Lemon Curd No-Bake Cheesecake | Episode 426

23:05

SERVES: 6
PREP TIME: 20 MINS
COOK TIME: 0 MINS
TOTAL TIME: 4 H 20 MINS











Ingredients
  • 150g digestive biscuits
  • 80g butter, melted
  • 300 ml heavy cream, cold +5 tbsp powdered sugar
  • 1 tsp vanilla extract
  • 200g white chocolate, melted
  • 400g philadelphia original 
  • 200 ml lemon curd 
  • 18 cm springform

Method:

1. Make the bottom: Crush the biscuits into crumbs using a food processor, or by putting the biscuits into seal-able bag and bashing them with a rolling pin. Melt the butter and stir into the crumbs, then pour into the springform.
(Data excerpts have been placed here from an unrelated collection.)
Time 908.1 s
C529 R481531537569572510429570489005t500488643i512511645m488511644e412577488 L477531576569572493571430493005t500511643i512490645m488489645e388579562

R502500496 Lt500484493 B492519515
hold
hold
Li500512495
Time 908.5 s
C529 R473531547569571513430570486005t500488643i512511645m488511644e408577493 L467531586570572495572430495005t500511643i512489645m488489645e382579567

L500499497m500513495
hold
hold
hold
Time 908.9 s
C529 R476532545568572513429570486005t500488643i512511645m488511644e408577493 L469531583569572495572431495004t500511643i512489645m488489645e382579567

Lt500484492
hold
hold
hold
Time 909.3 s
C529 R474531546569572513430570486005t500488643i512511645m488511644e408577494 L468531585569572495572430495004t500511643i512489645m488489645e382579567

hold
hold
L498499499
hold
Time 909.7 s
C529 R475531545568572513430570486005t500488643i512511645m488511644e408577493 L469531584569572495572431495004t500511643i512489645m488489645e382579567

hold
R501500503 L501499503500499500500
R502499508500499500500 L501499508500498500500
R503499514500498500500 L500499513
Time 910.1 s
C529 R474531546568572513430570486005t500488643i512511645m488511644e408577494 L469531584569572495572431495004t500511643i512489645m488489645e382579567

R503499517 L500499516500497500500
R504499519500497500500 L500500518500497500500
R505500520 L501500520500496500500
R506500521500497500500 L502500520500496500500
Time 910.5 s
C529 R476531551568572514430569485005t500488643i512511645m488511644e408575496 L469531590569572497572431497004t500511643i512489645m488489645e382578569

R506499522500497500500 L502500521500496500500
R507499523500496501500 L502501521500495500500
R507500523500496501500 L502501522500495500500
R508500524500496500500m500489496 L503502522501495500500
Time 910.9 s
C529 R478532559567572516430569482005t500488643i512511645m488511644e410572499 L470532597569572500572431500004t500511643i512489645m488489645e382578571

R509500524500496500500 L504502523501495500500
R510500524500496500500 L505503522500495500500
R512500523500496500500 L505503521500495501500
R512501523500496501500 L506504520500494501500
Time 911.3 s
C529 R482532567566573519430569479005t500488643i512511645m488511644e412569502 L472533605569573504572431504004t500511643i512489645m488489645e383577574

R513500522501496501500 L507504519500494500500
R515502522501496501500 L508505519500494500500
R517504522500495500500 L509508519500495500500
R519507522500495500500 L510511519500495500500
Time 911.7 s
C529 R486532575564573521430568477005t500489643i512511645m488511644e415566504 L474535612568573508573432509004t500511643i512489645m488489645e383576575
Use the back of a spoon or your hand to push it down firmly and evenly into the tin. Allow to set.

2. Add the heavy whipping cream and powdered sugar to a large mixer bowl fitted with a whisk attachment. Whip on high speed until stiff peaks form. Add the melted white chocolate, vanilla extract and the philadelphia, whisk until smooth. Spread filling into crust and smooth down the top.

3. Transfer to the refrigerator and allow to set for at least 4 hours or overnight. 

4. Remove from the refrigerator and use a knife to loosen the chilled cheesecake from the rim of the springform pan, then remove the rim. 

5. Spread top of the cheesecake with the lemon curd then refrigerate for at least 2 hours to set. Using a clean sharp knife, cut into slices for serving. Cover and store leftover cheesecake in the refrigerator for up to 5 days.